Author: Husain Haqqani
Publication: Foreign Policy
Date: November-December 2002
URL: http://www.foreignpolicy.com/issue_novdec_2002/Islam.html
For centuries, young men have gathered
at Islamic seminaries to escape Western influences and quietly study Islamic
texts that have been handed down unchanged through the ages. But over the
last two decades, revolution, Great Power politics, and poverty have combined
to give the fundamentalist teachings at some of these Madrasas a violent
twist. And now, in one of globalization's deadlier ironies, these "universities
of jihad" are spreading their medieval theology worldwide.
As a 9-year-old boy, I knelt on
the bare floor of the neighborhood madrasa (religious school) in Karachi,
Pakistan, repeating the Koranic verse, "Of all the communities raised among
men you are the best, enjoining the good, forbidding the wrong, and believing
in God."
Hafiz Gul-Mohamed, the Koran teacher,
made each of the 13 boys in our class memorize the verse in its original
Arabic. Some of us also memorized the translation in our own language,
Urdu. "This is the word of God that defines the Muslim umma [community
of believers]," he told us repeatedly. "It tells Muslims their mission
in life." He himself bore the title hafiz (the memorizer) because he could
recite all 114 chapters and 6,346 verses of the Koran.
Most students in Gul- Mohamed's
class joined the madrasa to learn basic Islamic teachings and to be able
to read the Koran. Only a handful of people in Pakistan spoke Arabic, but
everyone wanted to learn to read the holy book. I completed my first reading
of the Koran by age seven. I was enrolled part time at the madrasa to learn
to read the Koran better and to understand the basic teachings of Islam.

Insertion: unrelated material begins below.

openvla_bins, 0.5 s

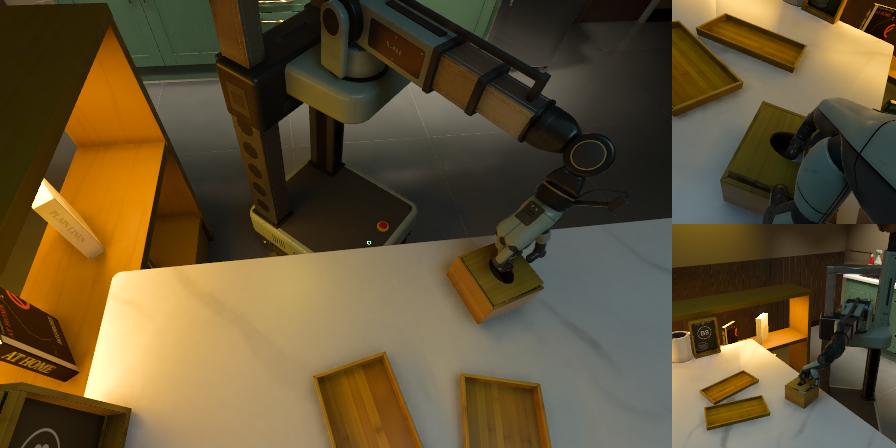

Gul-Mohamed carried a cane, as all
madrasa teachers do, but I don't recall him ever using it. He liked my
curiosity about religion and had been angry with me only once: I had come
to his class straight from my English-language school, dressed in the school's
uniform-white shirt, red tie, and beige trousers. "Today you have dressed
like a farangi [European]. Tomorrow you will start thinking and behaving
like one," he said. "And that will be the beginning of your journey to
hell."
Hafiz Gul-Mohamed read no newspapers
and did not listen to the radio. He owned few books. "You don't need too
many books to learn Islam," he once explained to me when I brought him
his evening meal. "There is the straight path, which is described in the
Koran and one or two commentaries, and there are numerous paths to confusion.
I have the books I need to keep me on the straight path." He had never
seen a movie and advised me never to see one either. The only time he had
allowed himself to be photographed was to obtain a passport for the obligatory
pilgrimage to Mecca, known as the hajj. Television was about to be introduced
in Pakistan, and Gul-Mohamed found that prospect quite disturbing. One
hadith (or saying attributed to the Prophet Mohammed) describes "song and
dance by women lacking in virtue" coming to every home as one of the signs
of apocalypse. Television, Gul-Mohamed believed, would fulfill that prophecy,
as it would bring moving images of singing and dancing women into every
home.
The madrasa I attended, and its
headmaster, opposed the West but in an apolitical way. He knew the communists
were evil because they denied the existence of God. The West, however,
was also immoral. Westerners drank alcohol and engaged in sex outside of
marriage. Western women did not cover themselves. Western culture encouraged
a mad race for making money. Song and dance, rather than prayer and meditation,
characterized life in the West. Gul-Mohamed's solution was isolation. "The
umma should keep away from the West and its ways."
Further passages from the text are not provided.